Pat was surprised when Cornelius Klett agreed to his proposal immediately. Klett sensed his surprise and smiled. “Patrick, I would love to throw some business to Oswald and Claus. To be sure they are both in the luxury trade and my competitors, but I did my apprenticeship in Claus’ shop and Oswald taught me to engrave. Besides some of the parts in your lock work are finicky little things. A flintlock is simple next to this. So I’ll buy all they can make.”


Ruben Blumroder was packing to return to Bamberg when Pat caught up with him. “Contract out the barrels and small parts?” Ruben stood with a jacket in each hand, Pat thought he looked and acted more like a politician every day. “Ja, why not? Oswald is a cousin and my shop manager, Horst, is his nephew. Besides, didn’t you tell me that a rising tide lifts all boats. You need to find a better turn of phrase to use with people who have never seen the ocean, but I understood. Anything that encourages trade will help all businesses.”

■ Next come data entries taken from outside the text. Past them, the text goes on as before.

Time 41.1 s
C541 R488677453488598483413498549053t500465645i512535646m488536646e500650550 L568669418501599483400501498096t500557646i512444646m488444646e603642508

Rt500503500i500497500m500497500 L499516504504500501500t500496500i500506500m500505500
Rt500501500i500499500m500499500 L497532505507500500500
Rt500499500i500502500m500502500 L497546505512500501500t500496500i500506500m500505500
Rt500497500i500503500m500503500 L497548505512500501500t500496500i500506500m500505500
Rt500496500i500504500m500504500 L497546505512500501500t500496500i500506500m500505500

Pat caught Rudolph and Caspar Amberger at dinner. Caspar answered for both, “Ja, we will both buy barrels from the smaller shops. Patrick, this is going to be bigger than you know. Every gun-maker who makes pistols wants to start making revolvers. This arming the watch and your design are just the starting point.”

His brother, Rudolph, held up his hand. “I predict that within a year, no one will want a simple pistol, and all we will be able to sell are revolvers. And I want your model after everyone has studied it.”

Pat gave him a questioning look.

Rudolph smiled. “Patrick, you may be better than me at making revolvers, but I am better at making money. I’ll take your first revolver and give it to Guenther and Will and have them put the fancy touch to it. You’ll like what happens to it.”

Four weeks later

Johan watched the delivery of the “Suhl Watchman Revolvers.” There might not be a gun-makers guild in Suhl but the craftsmen made it a formal occasion. Councilmen Klett and Amberger headed the procession across the square. Behind them walked every gun-maker in Suhl. All of the men were carrying cases that contained revolvers and all were dressed in their finest.

Rudolph Amberger and Klett walked together to face Johan. He thought they must have practiced, they did it so well.

Amberger, as senior councilman, stated, “Watch Commander, the gun-makers of Suhl are proud to present the city watch with their new arms.” He held out an open case that contained two revolvers. They were rather plain, but deadly-looking in their simple browned finish. No maker’s marks were visible, but Johan knew that under their grips, out of sight, each held the mark of a proud gun-maker. The only visible mark was the word Suhl inlaid with silver on the barrel. Oswald Guenther had insisted that he be allowed to mark each one after it was inspected, at no charge.

Cornelius Klett held out a second, smaller case. “There are thirty-six revolvers, not the thirty-five agreed on. This is the number one Suhl Watchman. We, the gun-makers of Suhl, are giving it to the watch. It is to be awarded to the winner of a shooting contest at the winter fair. All entry fees to go to maintain the watch.”

Johan studied the revolver, it was engraved and inlaid with silver. Every surface was covered with either decoration or the mark of a gun-maker. Every maker’s mark was present since it was everyone’s masterpiece. Where the duty revolvers had the word Suhl in silver this one had Watchman Andreas Guenther Commemorative inlaid in gold.